I had no intention of pursuing either and was content to live out my days at college, surrounded by the civility of Oxford, and making the occasional journey to London to get my fix.

But it was not to be.

In the third weekend of June, I finally relented and agreed to remain in Oxford to attend Henry's Saturday afternoon fete. The only reason I agreed to attend this event was on the promise that the journalist Charles Dickens was attending and due to give a reading of his new story.

During this sweltering afternoon, during which I took to quenching my thirst with wine instead of water, a mistake I shall never forgive myself for, I found myself in a circle of mathematicians debating the very nature of Fermat's final theorem when I spotted young Alice wandering through the garden unaccompanied and squeezing under the garden fence as she was wont to do when planning an adventure or chasing squirrels.

On this day, with my mind distracted, and my body slowed by alcohol, she was chasing after a white rabbit.

Alice chasing animals was not ordinarily something to note.
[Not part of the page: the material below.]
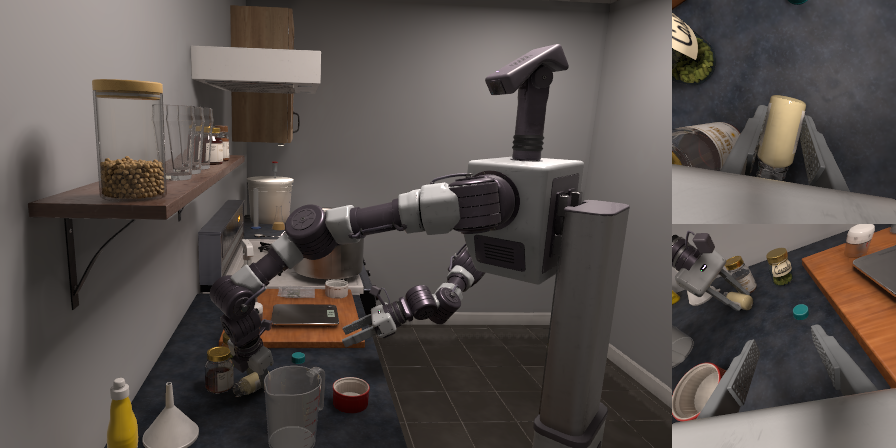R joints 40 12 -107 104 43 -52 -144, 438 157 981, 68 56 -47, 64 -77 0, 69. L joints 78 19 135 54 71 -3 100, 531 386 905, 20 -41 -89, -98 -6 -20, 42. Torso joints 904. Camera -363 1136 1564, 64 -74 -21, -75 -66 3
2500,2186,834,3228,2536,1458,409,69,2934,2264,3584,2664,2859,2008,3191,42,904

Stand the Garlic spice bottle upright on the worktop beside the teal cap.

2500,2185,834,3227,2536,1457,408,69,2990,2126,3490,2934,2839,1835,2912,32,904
But this bunny was so white, so clean, that it belonged not in nature, but in a cage. If by chance it were wild rabbit, I'd give it 'til nightfall to become fox's food; it's white coat soon to be soaked in its own lifeblood as a fox rips its tendrils apart.

No, this was a domestic pet, which meant that it belonged to somebody. I wondered who would bring a white rabbit to a garden party, and stepped towards Alice to ensure she had intention to return it to its rightful owner (and not save it as her own) when Henry stopped me.

"There you are, Charles," he bellowed, putting his arm around me. I enjoyed the warmth of his affection, something my father never offered, but not the odour of his body.

"Q.E.D." I replied.

Henry laughed and turned me around to present me to a young lady.

"Let me introduce you to Margaret Appleby," he said.

Now I understood why he was so insistent that I attend this particular event. Henry was keen to marry me off, often noting that I was so much better with children than he that I ought to get on and start multiplying to build the Dodgson clan.

I'd often informed him that multiplication required two willing integers, but on this festive day, encouraged by drink, he would not take 'no, thank you,' as an acceptable answer.

He pushed me towards the plain looking young woman, whom I guessed by her pale colour and twitchy temperament was a sub aristocrat. She wasn't wholly unattractive, but held no appeal to me.